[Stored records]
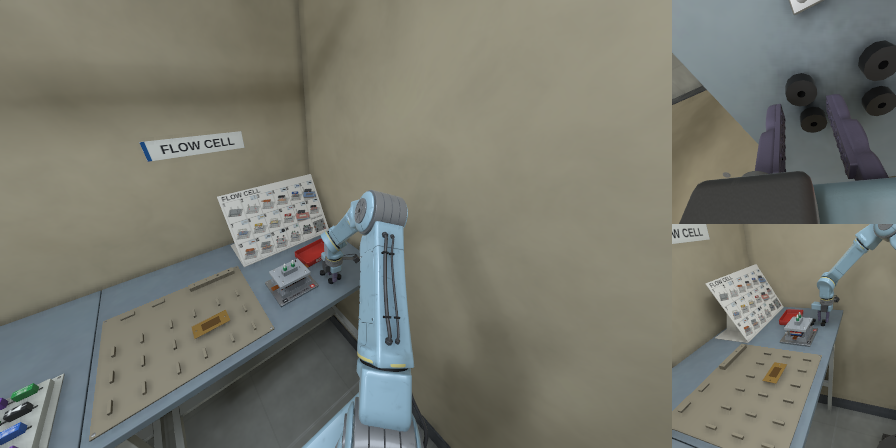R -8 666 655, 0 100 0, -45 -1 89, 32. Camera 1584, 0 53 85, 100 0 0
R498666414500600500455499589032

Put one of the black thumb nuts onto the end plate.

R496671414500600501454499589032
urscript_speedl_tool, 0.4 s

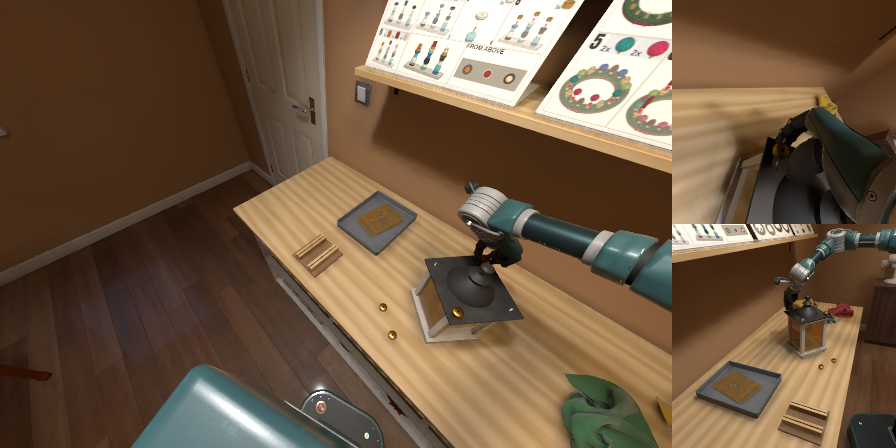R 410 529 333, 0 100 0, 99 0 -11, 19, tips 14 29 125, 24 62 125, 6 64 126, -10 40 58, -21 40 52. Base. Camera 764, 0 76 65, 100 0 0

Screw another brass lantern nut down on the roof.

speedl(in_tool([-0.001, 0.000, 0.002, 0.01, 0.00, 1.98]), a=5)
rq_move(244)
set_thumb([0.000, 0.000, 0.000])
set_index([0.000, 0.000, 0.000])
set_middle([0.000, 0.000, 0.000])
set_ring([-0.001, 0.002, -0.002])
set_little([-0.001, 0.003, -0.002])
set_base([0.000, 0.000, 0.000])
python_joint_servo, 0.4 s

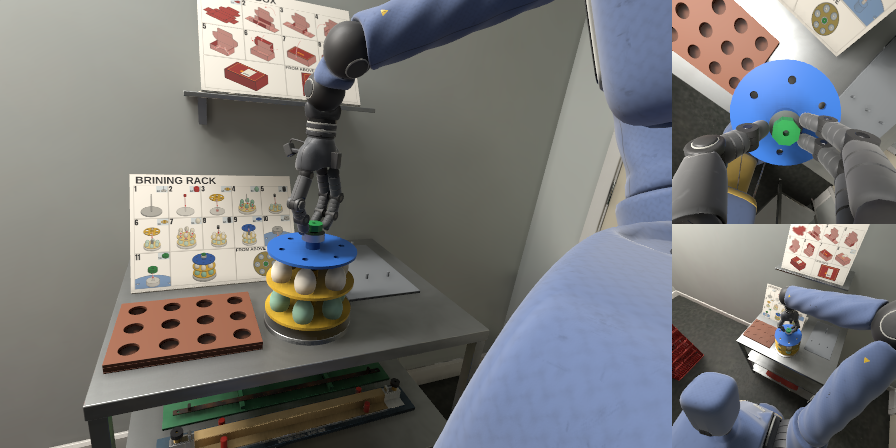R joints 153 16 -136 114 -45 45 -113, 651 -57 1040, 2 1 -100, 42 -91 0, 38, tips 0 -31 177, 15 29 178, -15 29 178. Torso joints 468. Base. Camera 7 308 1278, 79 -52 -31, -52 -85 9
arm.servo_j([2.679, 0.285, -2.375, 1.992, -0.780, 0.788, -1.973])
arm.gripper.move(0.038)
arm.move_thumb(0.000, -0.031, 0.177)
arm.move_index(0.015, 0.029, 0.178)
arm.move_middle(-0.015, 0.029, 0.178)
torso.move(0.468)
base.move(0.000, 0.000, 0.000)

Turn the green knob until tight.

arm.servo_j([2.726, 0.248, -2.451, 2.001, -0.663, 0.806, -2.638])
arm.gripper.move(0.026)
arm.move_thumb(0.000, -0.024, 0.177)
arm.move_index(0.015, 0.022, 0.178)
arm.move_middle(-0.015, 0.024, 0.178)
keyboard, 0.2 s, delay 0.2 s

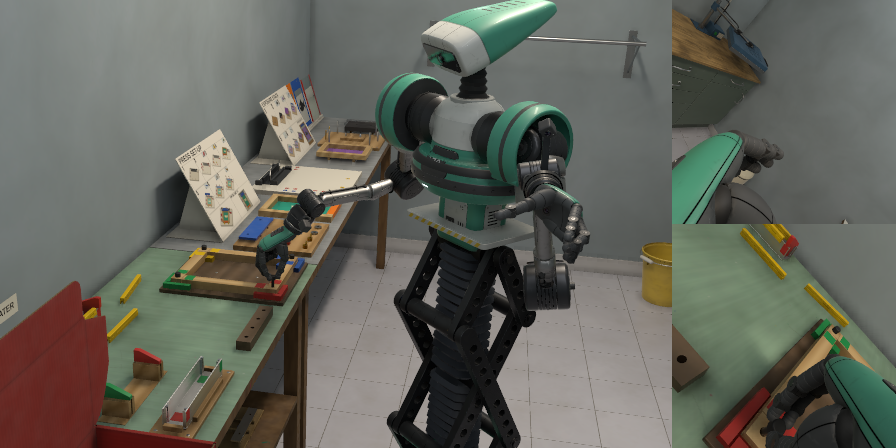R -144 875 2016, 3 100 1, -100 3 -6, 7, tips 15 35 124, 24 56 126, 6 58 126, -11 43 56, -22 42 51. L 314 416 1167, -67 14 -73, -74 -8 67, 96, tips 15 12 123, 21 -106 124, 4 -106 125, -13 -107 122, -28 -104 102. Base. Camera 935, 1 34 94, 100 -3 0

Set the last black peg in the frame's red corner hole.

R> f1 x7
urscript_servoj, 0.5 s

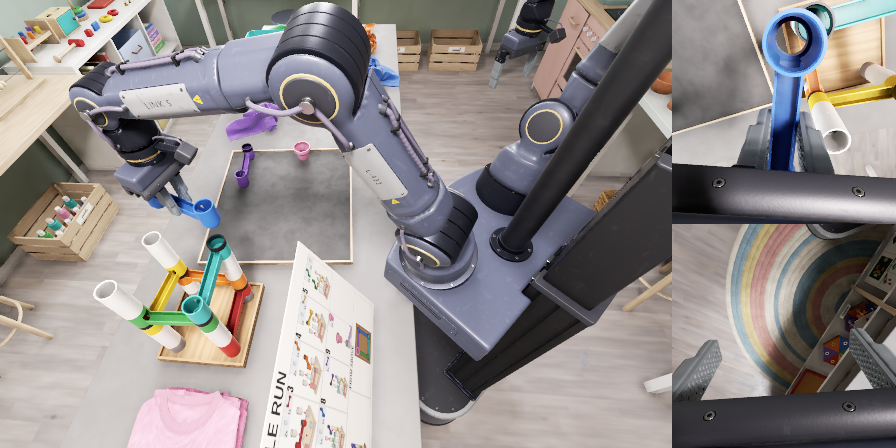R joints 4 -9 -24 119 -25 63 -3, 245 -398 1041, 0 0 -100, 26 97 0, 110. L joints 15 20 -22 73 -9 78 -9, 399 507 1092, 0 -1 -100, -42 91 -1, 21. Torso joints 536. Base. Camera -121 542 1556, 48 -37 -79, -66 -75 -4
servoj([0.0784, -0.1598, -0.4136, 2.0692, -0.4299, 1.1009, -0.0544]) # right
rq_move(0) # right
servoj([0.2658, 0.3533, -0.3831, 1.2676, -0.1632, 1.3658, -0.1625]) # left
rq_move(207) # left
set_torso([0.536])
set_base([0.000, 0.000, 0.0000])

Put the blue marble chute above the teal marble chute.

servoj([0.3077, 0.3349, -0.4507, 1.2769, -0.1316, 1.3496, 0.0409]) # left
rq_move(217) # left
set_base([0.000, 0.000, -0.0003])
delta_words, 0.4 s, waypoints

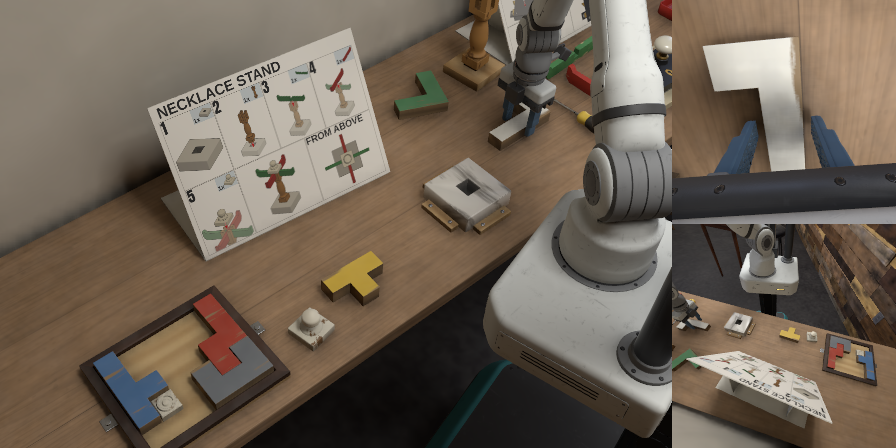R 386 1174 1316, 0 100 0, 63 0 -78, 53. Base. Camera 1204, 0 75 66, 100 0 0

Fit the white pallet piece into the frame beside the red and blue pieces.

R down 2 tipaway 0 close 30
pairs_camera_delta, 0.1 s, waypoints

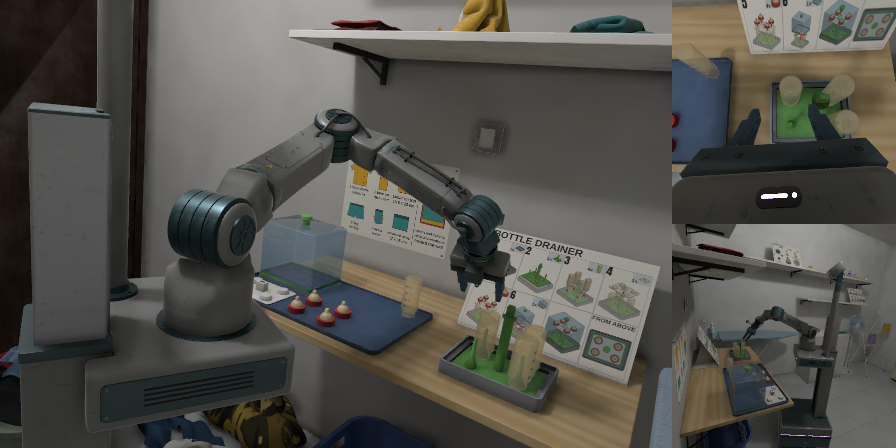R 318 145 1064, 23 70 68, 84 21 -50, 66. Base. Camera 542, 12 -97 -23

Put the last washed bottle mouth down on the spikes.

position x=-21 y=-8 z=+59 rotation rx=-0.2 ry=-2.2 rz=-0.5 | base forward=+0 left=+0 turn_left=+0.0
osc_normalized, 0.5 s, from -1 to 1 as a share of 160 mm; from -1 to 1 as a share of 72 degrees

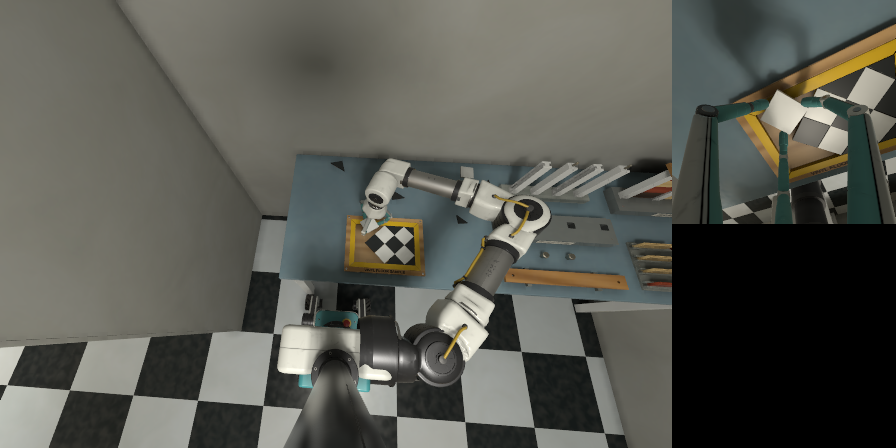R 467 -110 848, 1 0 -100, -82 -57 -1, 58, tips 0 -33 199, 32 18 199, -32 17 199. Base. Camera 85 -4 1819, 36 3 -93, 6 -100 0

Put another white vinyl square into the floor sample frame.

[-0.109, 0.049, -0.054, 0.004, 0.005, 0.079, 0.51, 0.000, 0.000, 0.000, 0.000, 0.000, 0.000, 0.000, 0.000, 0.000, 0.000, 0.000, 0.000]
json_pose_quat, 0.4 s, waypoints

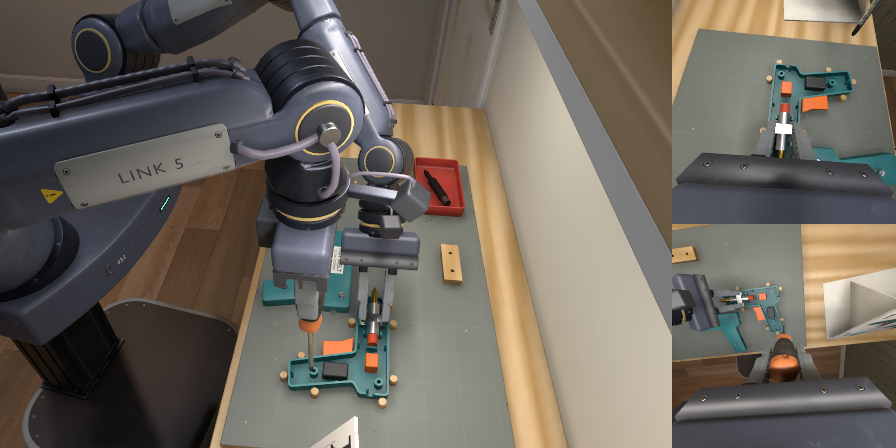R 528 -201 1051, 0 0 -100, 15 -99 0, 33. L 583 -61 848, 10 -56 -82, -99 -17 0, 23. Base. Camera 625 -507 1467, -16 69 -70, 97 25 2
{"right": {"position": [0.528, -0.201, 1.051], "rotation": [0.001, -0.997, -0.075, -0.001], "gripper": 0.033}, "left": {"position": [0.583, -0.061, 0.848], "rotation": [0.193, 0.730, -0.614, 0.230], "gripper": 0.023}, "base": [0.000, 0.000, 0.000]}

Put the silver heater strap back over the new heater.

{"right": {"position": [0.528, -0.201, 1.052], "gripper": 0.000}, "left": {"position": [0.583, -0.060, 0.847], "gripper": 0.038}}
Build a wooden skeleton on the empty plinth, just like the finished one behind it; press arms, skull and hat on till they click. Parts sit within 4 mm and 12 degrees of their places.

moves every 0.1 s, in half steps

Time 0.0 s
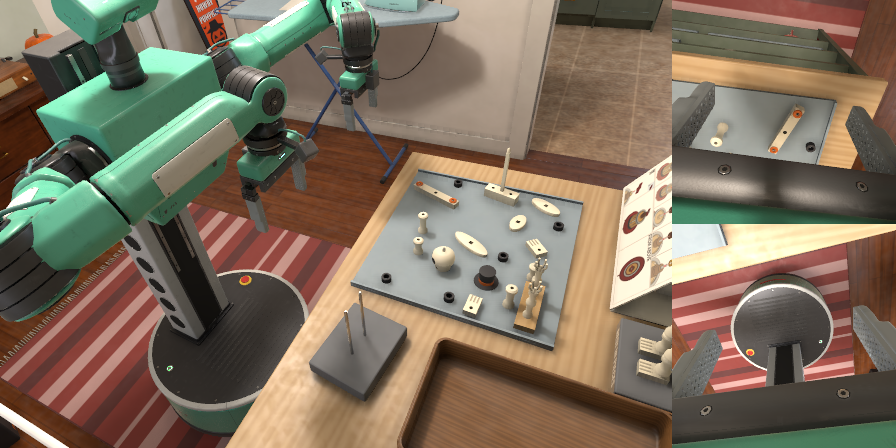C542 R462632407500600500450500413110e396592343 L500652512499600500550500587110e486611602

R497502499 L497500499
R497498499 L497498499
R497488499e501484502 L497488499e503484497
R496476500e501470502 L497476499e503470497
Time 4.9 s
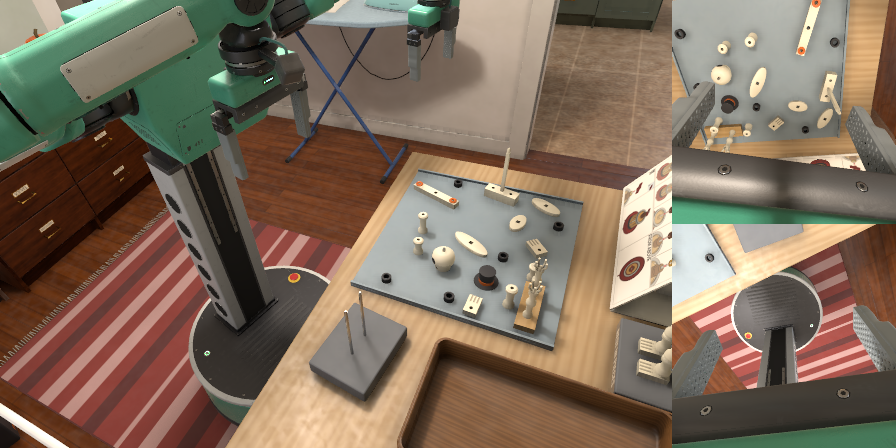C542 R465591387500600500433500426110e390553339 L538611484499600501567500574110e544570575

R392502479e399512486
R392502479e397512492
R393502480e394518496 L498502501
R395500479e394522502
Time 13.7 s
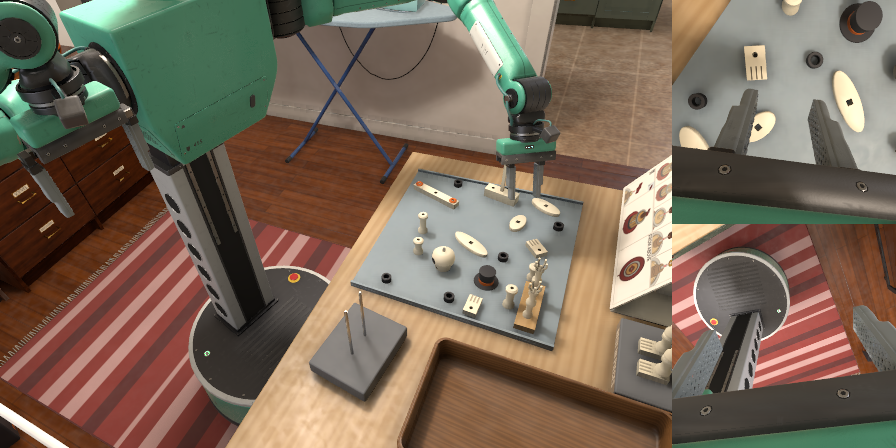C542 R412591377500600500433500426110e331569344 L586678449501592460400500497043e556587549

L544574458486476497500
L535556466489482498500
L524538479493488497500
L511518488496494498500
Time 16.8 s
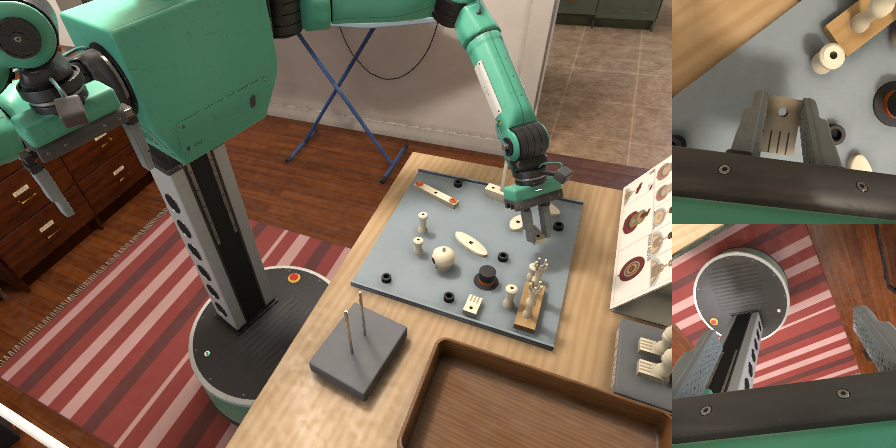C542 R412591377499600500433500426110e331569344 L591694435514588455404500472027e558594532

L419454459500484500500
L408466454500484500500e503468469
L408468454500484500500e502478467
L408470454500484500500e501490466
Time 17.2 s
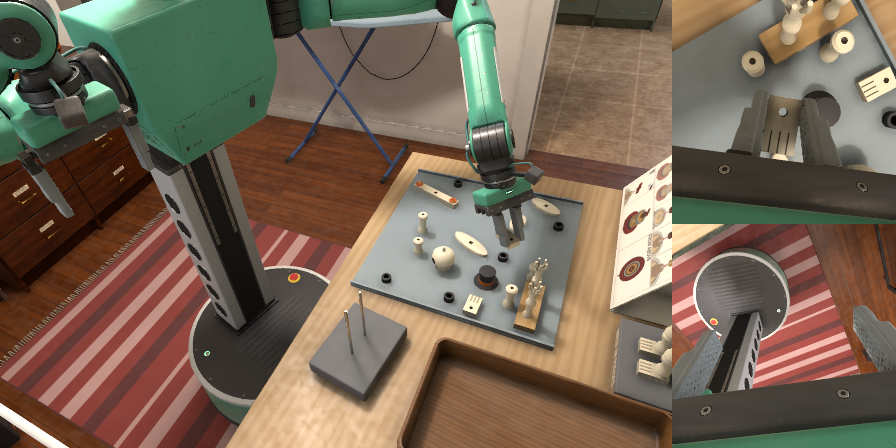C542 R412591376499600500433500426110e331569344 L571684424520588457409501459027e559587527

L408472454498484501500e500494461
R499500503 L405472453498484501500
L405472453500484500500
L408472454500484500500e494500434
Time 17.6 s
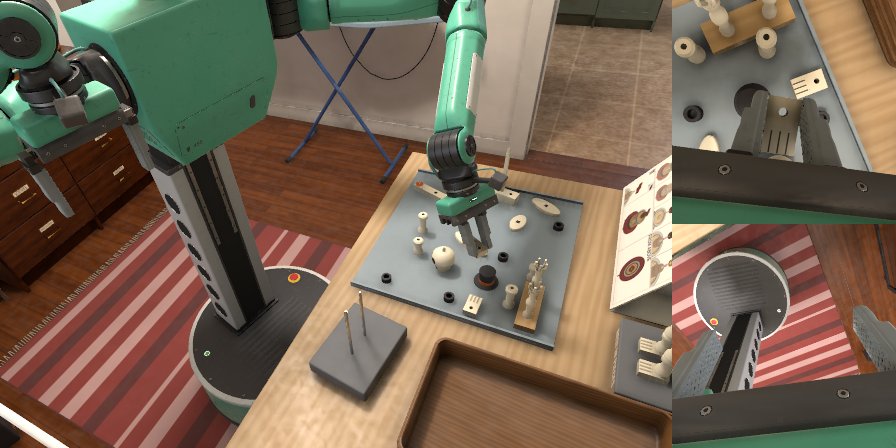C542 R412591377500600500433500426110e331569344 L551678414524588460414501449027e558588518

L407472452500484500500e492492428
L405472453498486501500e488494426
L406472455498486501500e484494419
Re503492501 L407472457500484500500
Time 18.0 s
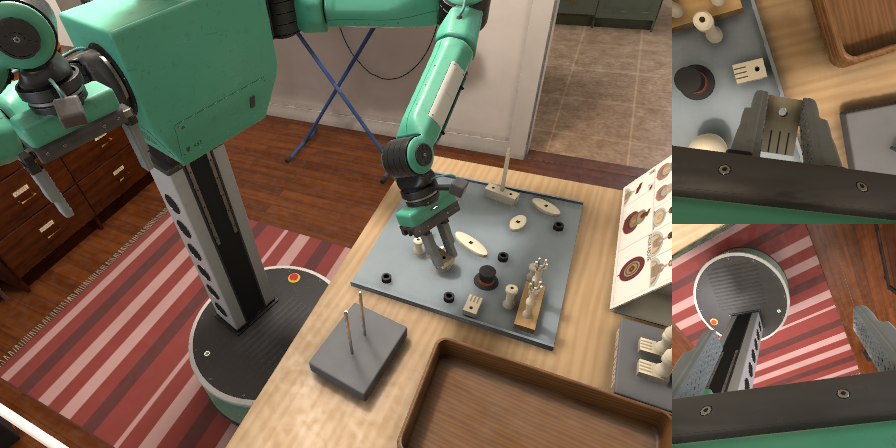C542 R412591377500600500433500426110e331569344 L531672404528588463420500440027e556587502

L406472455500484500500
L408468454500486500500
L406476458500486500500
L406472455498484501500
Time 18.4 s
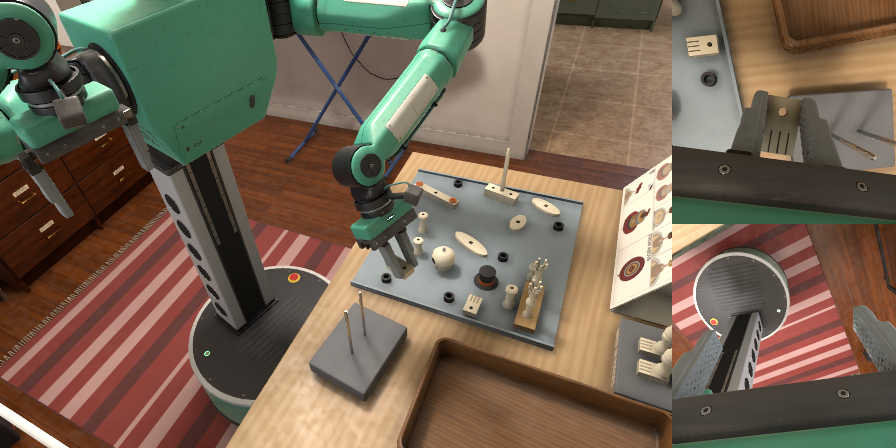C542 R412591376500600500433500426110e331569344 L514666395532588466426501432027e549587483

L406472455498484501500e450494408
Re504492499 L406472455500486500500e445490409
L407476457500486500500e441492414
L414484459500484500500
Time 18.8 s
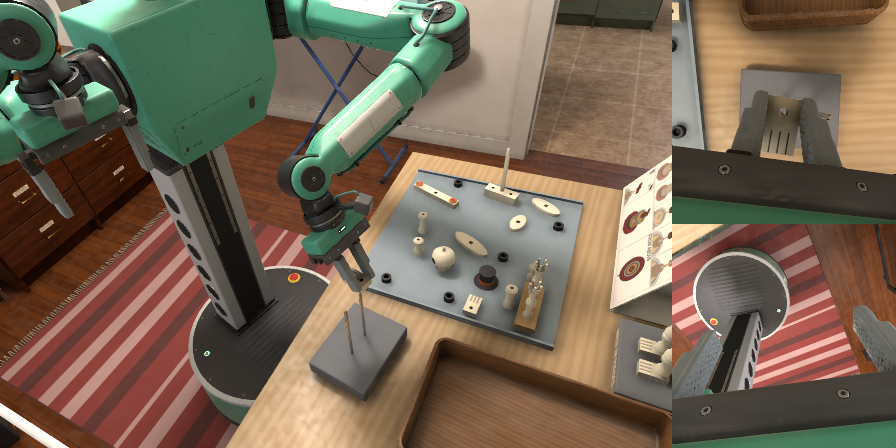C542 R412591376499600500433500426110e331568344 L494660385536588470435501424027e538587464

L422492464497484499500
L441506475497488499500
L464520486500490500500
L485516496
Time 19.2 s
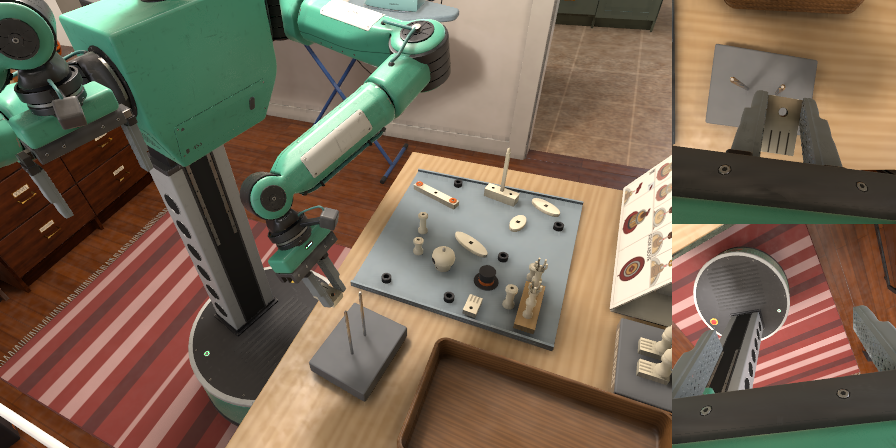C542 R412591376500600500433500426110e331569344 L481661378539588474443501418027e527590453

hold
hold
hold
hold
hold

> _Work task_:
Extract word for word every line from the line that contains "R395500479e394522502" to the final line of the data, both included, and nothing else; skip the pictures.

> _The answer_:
R395500479e394522502
Time 13.7 s
C542 R412591377500600500433500426110e331569344 L586678449501592460400500497043e556587549

L544574458486476497500
L535556466489482498500
L524538479493488497500
L511518488496494498500
Time 16.8 s
C542 R412591377499600500433500426110e331569344 L591694435514588455404500472027e558594532

L419454459500484500500
L408466454500484500500e503468469
L408468454500484500500e502478467
L408470454500484500500e501490466
Time 17.2 s
C542 R412591376499600500433500426110e331569344 L571684424520588457409501459027e559587527

L408472454498484501500e500494461
R499500503 L405472453498484501500
L405472453500484500500
L408472454500484500500e494500434
Time 17.6 s
C542 R412591377500600500433500426110e331569344 L551678414524588460414501449027e558588518

L407472452500484500500e492492428
L405472453498486501500e488494426
L406472455498486501500e484494419
Re503492501 L407472457500484500500
Time 18.0 s
C542 R412591377500600500433500426110e331569344 L531672404528588463420500440027e556587502

L406472455500484500500
L408468454500486500500
L406476458500486500500
L406472455498484501500
Time 18.4 s
C542 R412591376500600500433500426110e331569344 L514666395532588466426501432027e549587483

L406472455498484501500e450494408
Re504492499 L406472455500486500500e445490409
L407476457500486500500e441492414
L414484459500484500500
Time 18.8 s
C542 R412591376499600500433500426110e331568344 L494660385536588470435501424027e538587464

L422492464497484499500
L441506475497488499500
L464520486500490500500
L485516496
Time 19.2 s
C542 R412591376500600500433500426110e331569344 L481661378539588474443501418027e527590453

hold
hold
hold
hold
hold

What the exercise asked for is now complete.